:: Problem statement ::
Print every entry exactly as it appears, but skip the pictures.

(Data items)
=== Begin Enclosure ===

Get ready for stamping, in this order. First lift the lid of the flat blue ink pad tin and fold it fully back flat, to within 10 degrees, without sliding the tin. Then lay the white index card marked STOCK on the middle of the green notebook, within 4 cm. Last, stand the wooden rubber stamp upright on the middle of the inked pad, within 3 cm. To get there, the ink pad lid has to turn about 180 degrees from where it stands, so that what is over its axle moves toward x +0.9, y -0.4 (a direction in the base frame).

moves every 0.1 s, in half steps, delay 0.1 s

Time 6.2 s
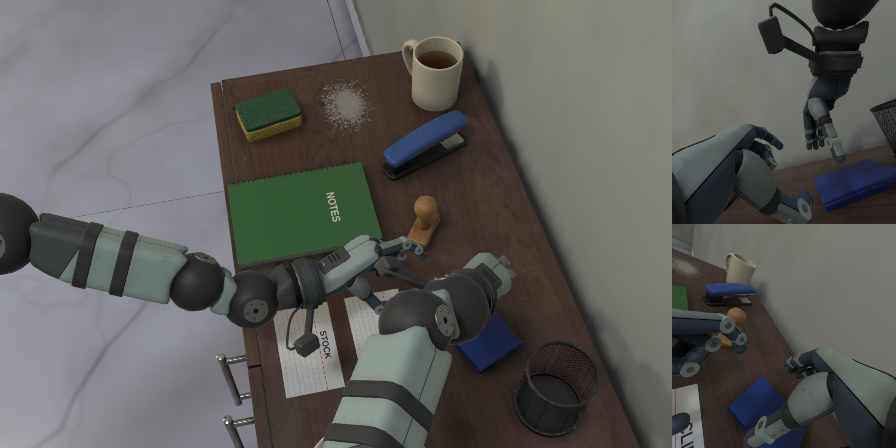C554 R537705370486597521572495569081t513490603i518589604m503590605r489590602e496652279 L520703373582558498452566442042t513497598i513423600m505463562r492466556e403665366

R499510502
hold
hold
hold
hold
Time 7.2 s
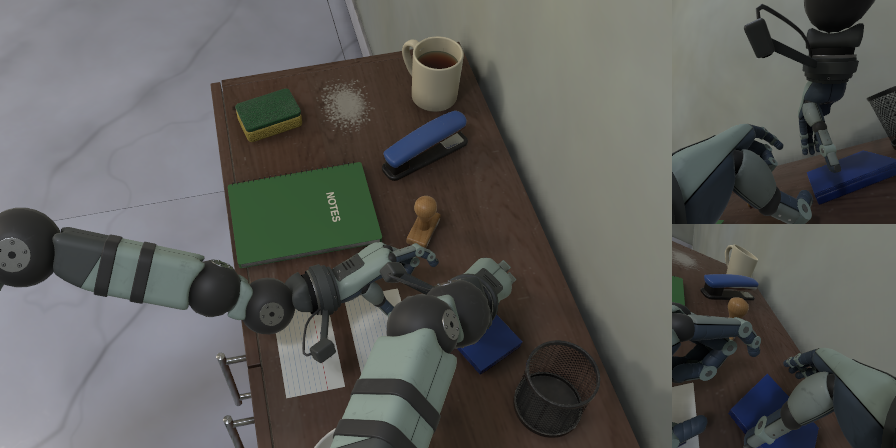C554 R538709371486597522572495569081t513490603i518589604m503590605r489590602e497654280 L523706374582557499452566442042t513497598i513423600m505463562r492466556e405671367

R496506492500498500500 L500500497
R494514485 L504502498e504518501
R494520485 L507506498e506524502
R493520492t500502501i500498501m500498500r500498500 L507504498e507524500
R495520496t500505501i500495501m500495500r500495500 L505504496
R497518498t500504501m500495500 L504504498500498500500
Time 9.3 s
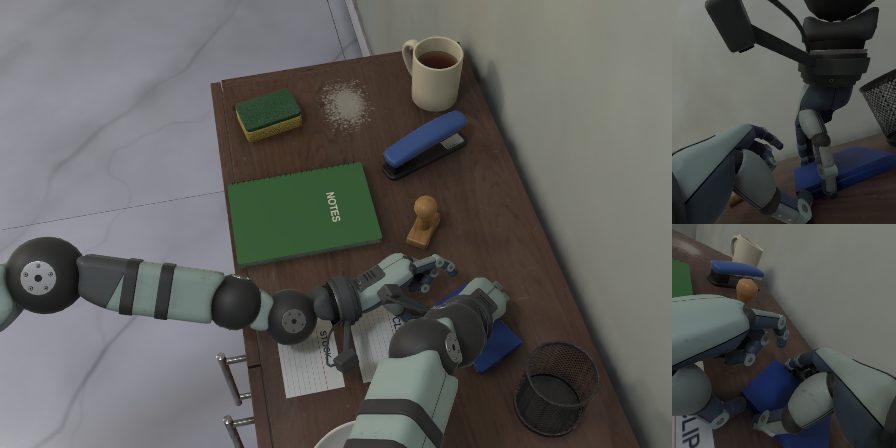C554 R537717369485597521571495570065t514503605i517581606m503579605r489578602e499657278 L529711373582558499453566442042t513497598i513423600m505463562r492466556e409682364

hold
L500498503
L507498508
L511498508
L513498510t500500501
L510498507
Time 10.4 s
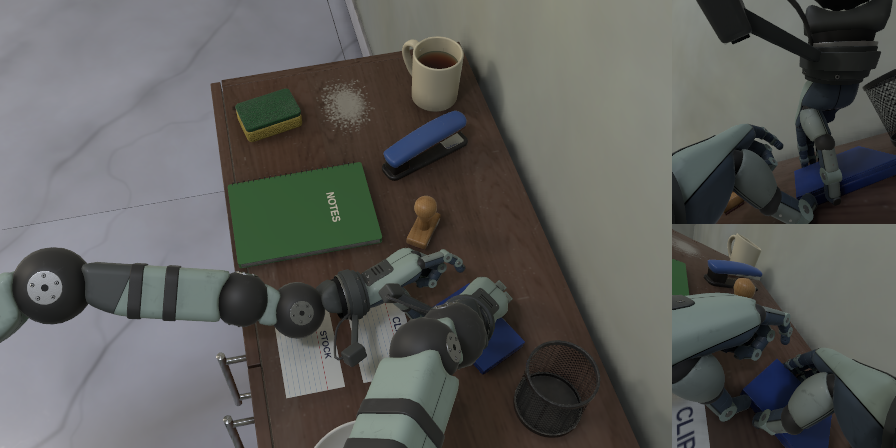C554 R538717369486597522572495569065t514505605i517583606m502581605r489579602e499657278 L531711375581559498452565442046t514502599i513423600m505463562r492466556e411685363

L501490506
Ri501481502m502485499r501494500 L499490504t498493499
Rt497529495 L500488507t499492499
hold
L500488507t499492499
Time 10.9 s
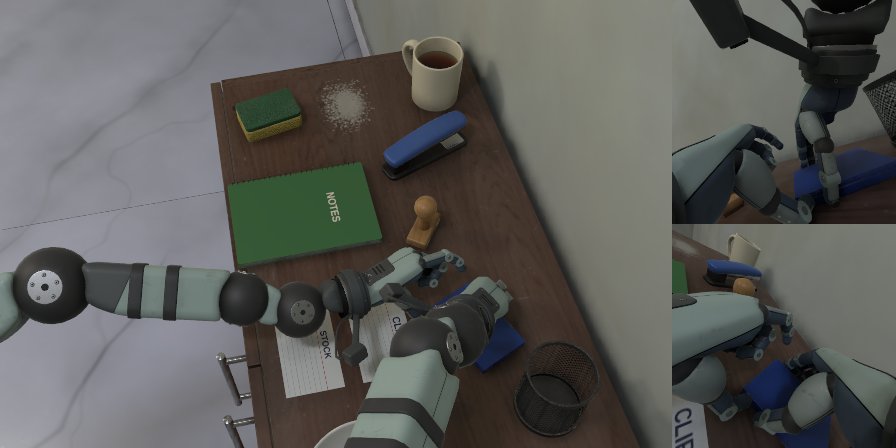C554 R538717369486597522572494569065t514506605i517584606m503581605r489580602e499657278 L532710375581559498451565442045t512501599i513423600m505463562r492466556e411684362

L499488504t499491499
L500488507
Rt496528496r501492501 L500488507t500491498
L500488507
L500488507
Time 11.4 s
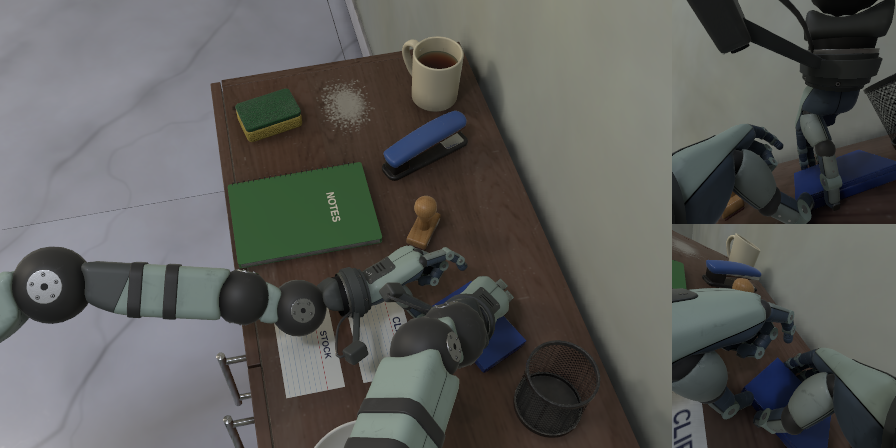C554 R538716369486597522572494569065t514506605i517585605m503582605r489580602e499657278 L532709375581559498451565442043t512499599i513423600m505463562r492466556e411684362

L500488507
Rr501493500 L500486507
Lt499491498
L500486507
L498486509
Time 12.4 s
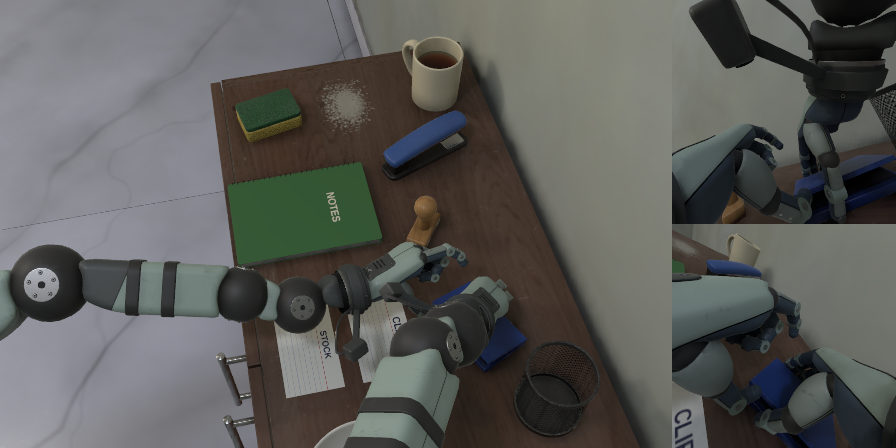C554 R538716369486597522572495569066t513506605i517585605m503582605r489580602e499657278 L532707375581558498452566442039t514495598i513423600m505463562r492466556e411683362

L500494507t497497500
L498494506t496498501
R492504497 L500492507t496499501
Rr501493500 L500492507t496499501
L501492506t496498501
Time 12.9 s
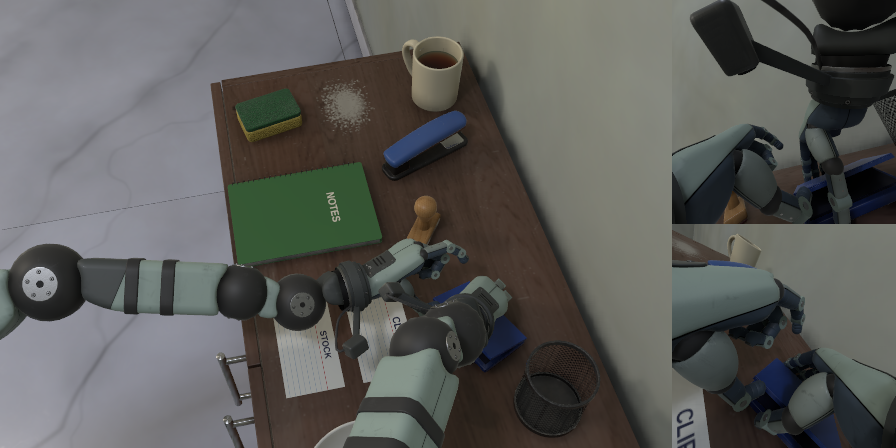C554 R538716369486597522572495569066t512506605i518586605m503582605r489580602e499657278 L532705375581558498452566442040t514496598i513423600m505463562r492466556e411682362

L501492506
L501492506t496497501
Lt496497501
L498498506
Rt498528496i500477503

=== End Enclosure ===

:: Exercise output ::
Get ready for stamping, in this order. First lift the lid of the flat blue ink pad tin and fold it fully back flat, to within 10 degrees, without sliding the tin. Then lay the white index card marked STOCK on the middle of the green notebook, within 4 cm. Last, stand the wooden rubber stamp upright on the middle of the inked pad, within 3 cm. To get there, the ink pad lid has to turn about 180 degrees from where it stands, so that what is over its axle moves toward x +0.9, y -0.4 (a direction in the base frame).

moves every 0.1 s, in half steps, delay 0.1 s

Time 6.2 s
C554 R537705370486597521572495569081t513490603i518589604m503590605r489590602e496652279 L520703373582558498452566442042t513497598i513423600m505463562r492466556e403665366

R499510502
hold
hold
hold
hold
Time 7.2 s
C554 R538709371486597522572495569081t513490603i518589604m503590605r489590602e497654280 L523706374582557499452566442042t513497598i513423600m505463562r492466556e405671367

R496506492500498500500 L500500497
R494514485 L504502498e504518501
R494520485 L507506498e506524502
R493520492t500502501i500498501m500498500r500498500 L507504498e507524500
R495520496t500505501i500495501m500495500r500495500 L505504496
R497518498t500504501m500495500 L504504498500498500500
Time 9.3 s
C554 R537717369485597521571495570065t514503605i517581606m503579605r489578602e499657278 L529711373582558499453566442042t513497598i513423600m505463562r492466556e409682364

hold
L500498503
L507498508
L511498508
L513498510t500500501
L510498507
Time 10.4 s
C554 R538717369486597522572495569065t514505605i517583606m502581605r489579602e499657278 L531711375581559498452565442046t514502599i513423600m505463562r492466556e411685363

L501490506
Ri501481502m502485499r501494500 L499490504t498493499
Rt497529495 L500488507t499492499
hold
L500488507t499492499
Time 10.9 s
C554 R538717369486597522572494569065t514506605i517584606m503581605r489580602e499657278 L532710375581559498451565442045t512501599i513423600m505463562r492466556e411684362

L499488504t499491499
L500488507
Rt496528496r501492501 L500488507t500491498
L500488507
L500488507
Time 11.4 s
C554 R538716369486597522572494569065t514506605i517585605m503582605r489580602e499657278 L532709375581559498451565442043t512499599i513423600m505463562r492466556e411684362

L500488507
Rr501493500 L500486507
Lt499491498
L500486507
L498486509
Time 12.4 s
C554 R538716369486597522572495569066t513506605i517585605m503582605r489580602e499657278 L532707375581558498452566442039t514495598i513423600m505463562r492466556e411683362

L500494507t497497500
L498494506t496498501
R492504497 L500492507t496499501
Rr501493500 L500492507t496499501
L501492506t496498501
Time 12.9 s
C554 R538716369486597522572495569066t512506605i518586605m503582605r489580602e499657278 L532705375581558498452566442040t514496598i513423600m505463562r492466556e411682362

L501492506
L501492506t496497501
Lt496497501
L498498506
Rt498528496i500477503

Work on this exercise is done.